LES PROTESTANTS ONT GAGNE LA GUERRE DES  RELIGIONS !!

 La chute vertigineuse du nombre des participants   à la vie des Eglises   nous invite à reprendre à notre compte la question de Bauberot : Le protestantisme aurait-il achevé ses tâches historiques ?

 "Les protestants ont toujours été en avance de plusieurs générations sur l'ensemble de la population, pour le meilleur et pour le pire. Dans le domaine culturel et politique, ce qu'ils ont cru dans leur petit coin est bien souvent devenu croyance publique, institution politique, idée dominante. Les protestants ont toujours échoué dans leur tentative multiséculaire de convertir la France à leur religion. Mais en revanche dans leurs petits ateliers fractionnés, divisés, individualisés, ils ont toujours préfiguré la France du lendemain, voire du surlendemain.."  (RICHARDOT)  Cette constatation de Richardot dépeint tout a fait le triomphalisme protestant.  Nous le savons, ce qui constitue la dynamique d'un groupe est souvent un combat commun. Or, après la lutte pour le droit d'exister et pour la tolérance, après la lutte pour la laïcité et la démocratie, les protestants n'ont apparemment plus rien à dire. Les valeurs pour lesquelles ils ont combattus sont devenues lieux communs.  Même l'Eglise catholique s'est "protestantisée"....

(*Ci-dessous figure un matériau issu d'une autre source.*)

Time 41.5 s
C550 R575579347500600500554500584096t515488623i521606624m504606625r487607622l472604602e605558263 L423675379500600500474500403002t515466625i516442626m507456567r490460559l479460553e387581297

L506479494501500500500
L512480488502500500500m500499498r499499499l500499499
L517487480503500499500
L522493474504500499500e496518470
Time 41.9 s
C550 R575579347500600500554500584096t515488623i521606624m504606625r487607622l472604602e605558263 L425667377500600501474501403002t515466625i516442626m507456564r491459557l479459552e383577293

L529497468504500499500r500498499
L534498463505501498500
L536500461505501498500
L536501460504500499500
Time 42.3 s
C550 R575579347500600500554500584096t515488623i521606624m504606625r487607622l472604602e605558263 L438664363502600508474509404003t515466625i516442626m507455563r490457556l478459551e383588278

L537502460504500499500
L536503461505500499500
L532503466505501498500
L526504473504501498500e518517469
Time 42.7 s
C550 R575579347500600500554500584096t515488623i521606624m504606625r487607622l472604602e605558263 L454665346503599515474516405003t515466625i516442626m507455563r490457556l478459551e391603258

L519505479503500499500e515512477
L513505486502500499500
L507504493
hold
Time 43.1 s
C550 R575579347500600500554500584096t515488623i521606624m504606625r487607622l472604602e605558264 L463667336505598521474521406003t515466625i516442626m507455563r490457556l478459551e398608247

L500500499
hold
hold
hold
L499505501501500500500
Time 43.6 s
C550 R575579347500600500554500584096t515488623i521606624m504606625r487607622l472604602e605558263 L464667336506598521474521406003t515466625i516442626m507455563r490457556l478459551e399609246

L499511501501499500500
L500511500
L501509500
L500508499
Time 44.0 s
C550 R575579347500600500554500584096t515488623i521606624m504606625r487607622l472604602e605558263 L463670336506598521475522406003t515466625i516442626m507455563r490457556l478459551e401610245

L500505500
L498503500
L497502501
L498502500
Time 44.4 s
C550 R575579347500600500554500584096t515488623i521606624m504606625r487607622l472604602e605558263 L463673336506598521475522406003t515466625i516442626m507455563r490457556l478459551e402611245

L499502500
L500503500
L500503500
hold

 Bien sur, il restera toujours au protestantisme la tâche d'annoncer l'Evangile, mais ne sachant plus très bien comment effectuer concrètement et vivre cette annonce, il en serait comme paralysé. Il y a quelques années, une nouvelle tâche permettant  l'annonce de l'Evangile a vu le jour. Il s'agissait d'aller vers le partenaire catholique afin de manifester l'unité de l'Eglise et aussi d'inviter la grande Eglise à une évolution. Aujourd'hui la déception est à la mesure de l'espoir des années 60. Les cercles de rencontres úcuméniques ne regroupent guère que les écclésiastiques...  Les membres des diverses Eglises ont déserté ces lieux de partage.

DEMAIN...

 Alors quel protestantisme dans les Cévennes pour demain ?
Si la réaction identitaire protestante privilégie des aspects traditionnels sans les actualiser et les renouveler, si elle constitue si peu que ce soit une autocélébration de la communauté protestante (ou d'une de ses composantes), bref, si elle est privée d'une sève théologique forte et d'une mise en rapport de la théologie et de la vie, elle ne peut, à la longue que folkloriser le protestantisme." (BAUBEROT)  S'il ne veut pas être "folklorisé",  livré aux touristes comme objet typiquement cévenol, le protestantisme doit entrer à nouveau dans cette dialectique constitutive de son être, celle de l'engagement-dégagement. Tout en étant dans le monde, et à ce titre totalement intégré à la vie sociale des Cévennes, à sa culture à ses traditions, l'Eglise ne peut être du monde. Et parce qu'elle n'est pas du monde, elle demeure porteuse d'un message qui transcende toute culture, toute civilisation. Tout en s'engageant dans la société pour y promouvoir un certain nombre de valeurs, les protestants en demeurent profondément dégagés et critiques : ils sont témoins d'une transcendance. Les protestants cévenols ont su s'engager pour préserver les Cévennes contre le projet de barrage de la Borie, mais ils ont aussi su dire "après tout, cela n'a aucune importance. Ce qui importe c'est notre Foi en Jésus Christ" .   C'est dans la mesure où il saura garder la tension entre son enracinement régional et son appartenance à l'Eglise Universelle que le protestantisme cévenol continuera d'être pleinement cévenol tout en étant pleinement protestant. C'est en demeurant ouvert à la culture de son temps tout en étant témoin de la transcendance qu'il s'ouvrira à demain.